At the time he also said:
“There’s so much delusion, it’s so dangerous for humanity that people allow themselves to have such delusions, that they are not willing to think carefully about the numbers and the reality of the laws of physics and the reality of engineering….humanity does need to pay attention to arithmetic and the laws of physics.”
If the objectives of using Weather Dependent Renewables were not confused with possibly “saving the planet” from a quarter of the output of the UK’s small amount (~1%) and/or the EU’s (~10%) of Man-made CO2, their actual cost in-effectiveness and their inherent unreliability, Weather Dependent Renewables would have always been ruled them out of any engineering consideration as means of National scale electricity generation.

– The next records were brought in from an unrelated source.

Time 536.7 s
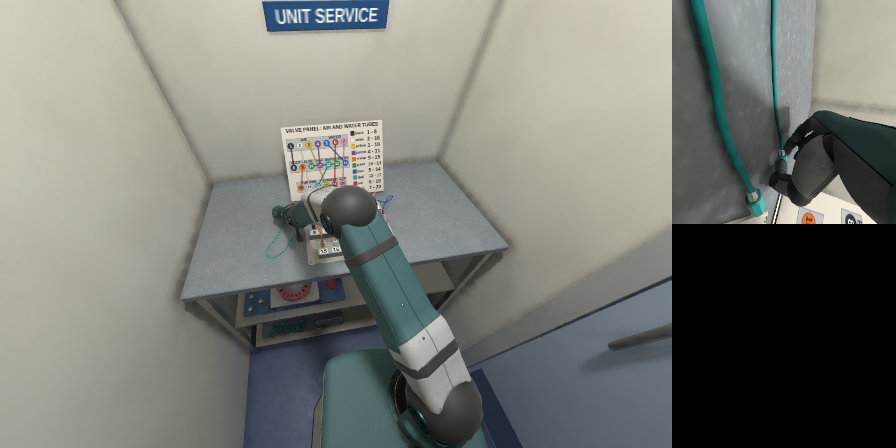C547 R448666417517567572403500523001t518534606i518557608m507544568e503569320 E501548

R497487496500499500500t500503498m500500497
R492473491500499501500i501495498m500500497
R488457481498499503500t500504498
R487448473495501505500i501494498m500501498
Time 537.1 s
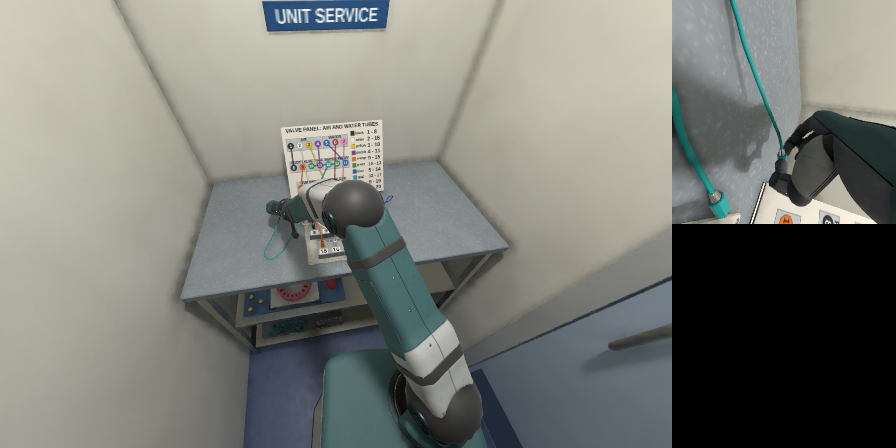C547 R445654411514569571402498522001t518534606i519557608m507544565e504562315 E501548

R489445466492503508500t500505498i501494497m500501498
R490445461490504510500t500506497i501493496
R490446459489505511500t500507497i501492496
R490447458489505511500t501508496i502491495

It is essential to ask the question what is the actual value of these government mandated excess costs to the improvement of the environment and for the possibility of perhaps saving undetectable temperature increases a 100 years in the future, especially in a context where the developing world will be increasing its CO2 emissions to attain it’s further enhancement of living standards over the coming decades.
Reducing a minor part of Man-made CO2 emissions as a means to control a “warming” climate seems even less relevant as the long-term temperature trend has been downwards for last 3 millennia, since 1000BC, towards the coming end of the current Holocene interglacial epoch.